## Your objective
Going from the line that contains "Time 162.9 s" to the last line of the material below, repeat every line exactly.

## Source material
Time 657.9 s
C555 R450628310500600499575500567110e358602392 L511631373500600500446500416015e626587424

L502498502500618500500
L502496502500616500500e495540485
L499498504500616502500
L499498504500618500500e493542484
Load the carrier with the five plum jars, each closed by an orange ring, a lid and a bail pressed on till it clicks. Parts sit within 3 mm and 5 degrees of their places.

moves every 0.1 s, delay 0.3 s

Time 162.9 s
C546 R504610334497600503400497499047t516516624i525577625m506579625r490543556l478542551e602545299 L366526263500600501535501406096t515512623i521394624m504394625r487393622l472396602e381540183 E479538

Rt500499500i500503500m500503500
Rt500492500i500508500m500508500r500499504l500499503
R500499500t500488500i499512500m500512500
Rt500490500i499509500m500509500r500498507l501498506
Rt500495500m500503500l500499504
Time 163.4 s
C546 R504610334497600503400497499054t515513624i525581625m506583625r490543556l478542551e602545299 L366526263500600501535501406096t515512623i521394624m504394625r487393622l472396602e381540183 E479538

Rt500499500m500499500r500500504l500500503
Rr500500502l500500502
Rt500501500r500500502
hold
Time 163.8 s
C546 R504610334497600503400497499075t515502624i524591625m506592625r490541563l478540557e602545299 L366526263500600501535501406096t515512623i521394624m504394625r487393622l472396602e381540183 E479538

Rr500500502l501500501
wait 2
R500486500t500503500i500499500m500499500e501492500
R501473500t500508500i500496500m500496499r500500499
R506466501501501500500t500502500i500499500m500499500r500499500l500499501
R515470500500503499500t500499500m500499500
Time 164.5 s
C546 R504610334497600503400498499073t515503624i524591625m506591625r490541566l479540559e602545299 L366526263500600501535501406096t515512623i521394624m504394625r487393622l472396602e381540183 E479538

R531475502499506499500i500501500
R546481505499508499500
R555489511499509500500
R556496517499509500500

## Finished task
Time 162.9 s
C546 R504610334497600503400497499047t516516624i525577625m506579625r490543556l478542551e602545299 L366526263500600501535501406096t515512623i521394624m504394625r487393622l472396602e381540183 E479538

Rt500499500i500503500m500503500
Rt500492500i500508500m500508500r500499504l500499503
R500499500t500488500i499512500m500512500
Rt500490500i499509500m500509500r500498507l501498506
Rt500495500m500503500l500499504
Time 163.4 s
C546 R504610334497600503400497499054t515513624i525581625m506583625r490543556l478542551e602545299 L366526263500600501535501406096t515512623i521394624m504394625r487393622l472396602e381540183 E479538

Rt500499500m500499500r500500504l500500503
Rr500500502l500500502
Rt500501500r500500502
hold
Time 163.8 s
C546 R504610334497600503400497499075t515502624i524591625m506592625r490541563l478540557e602545299 L366526263500600501535501406096t515512623i521394624m504394625r487393622l472396602e381540183 E479538

Rr500500502l501500501
wait 2
R500486500t500503500i500499500m500499500e501492500
R501473500t500508500i500496500m500496499r500500499
R506466501501501500500t500502500i500499500m500499500r500499500l500499501
R515470500500503499500t500499500m500499500
Time 164.5 s
C546 R504610334497600503400498499073t515503624i524591625m506591625r490541566l479540559e602545299 L366526263500600501535501406096t515512623i521394624m504394625r487393622l472396602e381540183 E479538

R531475502499506499500i500501500
R546481505499508499500
R555489511499509500500
R556496517499509500500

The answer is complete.